As you know, all you need to locate constellations is a dark sky , the farther away from cities the better, as well as a pair of binoculars or a telescope, if you dare. The use of a star map (there are many free and paid applications for this purpose for mobile phones) can be an additional option to help you find where to look for constellations, according to location and time of year.
The big bear
This constellation is visible throughout the year in the northern hemisphere. The Big Dipper is usually the most identifiable star pattern in the night sky, making it a great starting point to begin our orientation. It is most easily found during the summer months in the northernmost part of the sky. It has been known since ancient times and its most prominent star is Aliotgh , the brightest of it (it is one of the three stars that form the ‘tail’ of the bear). ε Ursae Majoris or Alioth is 108 times more luminous than the Sun.
Cassiopeia, mother of princess Andromeda, boasted of her great beauty and was forced to go to the heavenly realms for everyone to gawk at her (as punishment). This constellation has a distinctive “W” shape made up of five bright stars recognizable in the night sky during fall and early winter. It is located in the upper part of the northern hemisphere. Greek astronomers declared Cassiopeia as the first constellation discovered.
Orion is one of the largest and most recognizable constellations. It can be seen all over the world and has been mentioned by Homer, Virgil and even the Bible, making it perhaps the most famous constellation. Who was Orion? A supernatural hunter, son of Poseidon, who was said -according to Greek mythology- to regularly hunt with Artemis (goddess of the hunt) on the island of Crete. Although it is primarily a winter constellation in the northern hemisphere, you can see it in the early morning hours on some summer nights. How to locate the Orion constellation? It is very simple. For an asterism. There are three equidistantly separated and equally bright stars that form Orion’s belt: these three protagonists are Rigel, Betelgeuse and Bellatrix. Rigel is in the lower right and Betelgeuse in the upper left. There is also a nice cluster that is actually many times larger than our galaxy and that represents Orion’s sword.

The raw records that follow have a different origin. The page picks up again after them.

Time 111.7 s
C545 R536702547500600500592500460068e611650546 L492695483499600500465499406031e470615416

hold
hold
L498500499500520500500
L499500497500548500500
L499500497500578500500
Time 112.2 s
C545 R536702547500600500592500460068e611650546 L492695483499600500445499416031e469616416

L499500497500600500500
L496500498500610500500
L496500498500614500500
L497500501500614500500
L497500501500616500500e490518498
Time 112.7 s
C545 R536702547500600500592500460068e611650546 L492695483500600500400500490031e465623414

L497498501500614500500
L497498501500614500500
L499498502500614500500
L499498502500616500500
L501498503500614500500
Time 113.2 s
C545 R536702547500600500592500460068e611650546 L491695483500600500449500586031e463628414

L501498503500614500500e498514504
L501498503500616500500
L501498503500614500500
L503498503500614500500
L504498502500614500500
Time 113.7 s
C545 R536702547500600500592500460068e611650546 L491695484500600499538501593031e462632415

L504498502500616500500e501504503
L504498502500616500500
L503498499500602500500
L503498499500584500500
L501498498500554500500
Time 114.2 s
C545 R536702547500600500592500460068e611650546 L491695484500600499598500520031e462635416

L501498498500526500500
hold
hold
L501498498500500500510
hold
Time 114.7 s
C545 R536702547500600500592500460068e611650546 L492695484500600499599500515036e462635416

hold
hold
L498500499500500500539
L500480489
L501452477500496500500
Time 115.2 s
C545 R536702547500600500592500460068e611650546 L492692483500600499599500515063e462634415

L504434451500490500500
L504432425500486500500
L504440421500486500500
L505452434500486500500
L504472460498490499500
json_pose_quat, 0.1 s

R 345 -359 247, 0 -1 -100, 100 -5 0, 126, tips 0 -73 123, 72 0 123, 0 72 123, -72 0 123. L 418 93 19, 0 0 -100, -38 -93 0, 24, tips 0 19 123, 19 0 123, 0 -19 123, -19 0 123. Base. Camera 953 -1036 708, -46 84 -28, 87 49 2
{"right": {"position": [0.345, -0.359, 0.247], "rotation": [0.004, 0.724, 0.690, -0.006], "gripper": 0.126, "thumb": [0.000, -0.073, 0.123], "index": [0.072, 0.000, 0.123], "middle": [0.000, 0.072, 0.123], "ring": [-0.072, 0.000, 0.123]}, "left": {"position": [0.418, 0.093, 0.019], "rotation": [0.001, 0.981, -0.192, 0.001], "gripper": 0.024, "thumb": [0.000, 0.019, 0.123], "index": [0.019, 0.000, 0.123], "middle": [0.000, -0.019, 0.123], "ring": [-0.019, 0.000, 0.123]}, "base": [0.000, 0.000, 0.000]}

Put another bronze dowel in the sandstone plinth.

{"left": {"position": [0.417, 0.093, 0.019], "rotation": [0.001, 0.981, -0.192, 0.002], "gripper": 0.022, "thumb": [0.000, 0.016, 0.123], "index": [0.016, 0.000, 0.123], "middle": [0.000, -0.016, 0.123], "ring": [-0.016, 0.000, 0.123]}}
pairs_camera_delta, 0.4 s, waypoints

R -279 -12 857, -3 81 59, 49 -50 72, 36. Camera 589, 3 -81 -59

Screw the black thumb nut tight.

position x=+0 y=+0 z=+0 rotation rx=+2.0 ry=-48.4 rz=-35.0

Canis Major and Canis Minor
Two of the main constellations apart from Cassiopeia or the Big Dipper are Canis Major and Canis Minor: they are the hunting dogs of Orion. Both constellations can be seen in the northern hemisphere from December to March and in the southern hemisphere from November to April. The famous star Sirius, worshiped by the Egyptians (the brightest in the entire night sky seen from Earth), is the star that forms the nose of Canis Major.
Finding Orion makes it easy to locate the next great constellation, Taurus, ‘The Bull’. This constellation is also a prominent feature of the sky and one of the oldest constellations. It is located above Orion and to locate it, the great red star, Aldebaran, is usually first identified, which is near the bifurcation of the horns of the bull. Aldebaran is the brightest star in the constellation Taurus and is orange in color. The lower ‘horn’ is home to the Crab Nebula, and above the torus is another famous star cluster, the Pleiades. The Pleiades are easy to recognize, as they begin to be chased by Orion across the sky.
Remember that if you can’t drive or travel out of town to see the stars, you can always locate an observatory within your hometown and attend a tour with experienced hosts.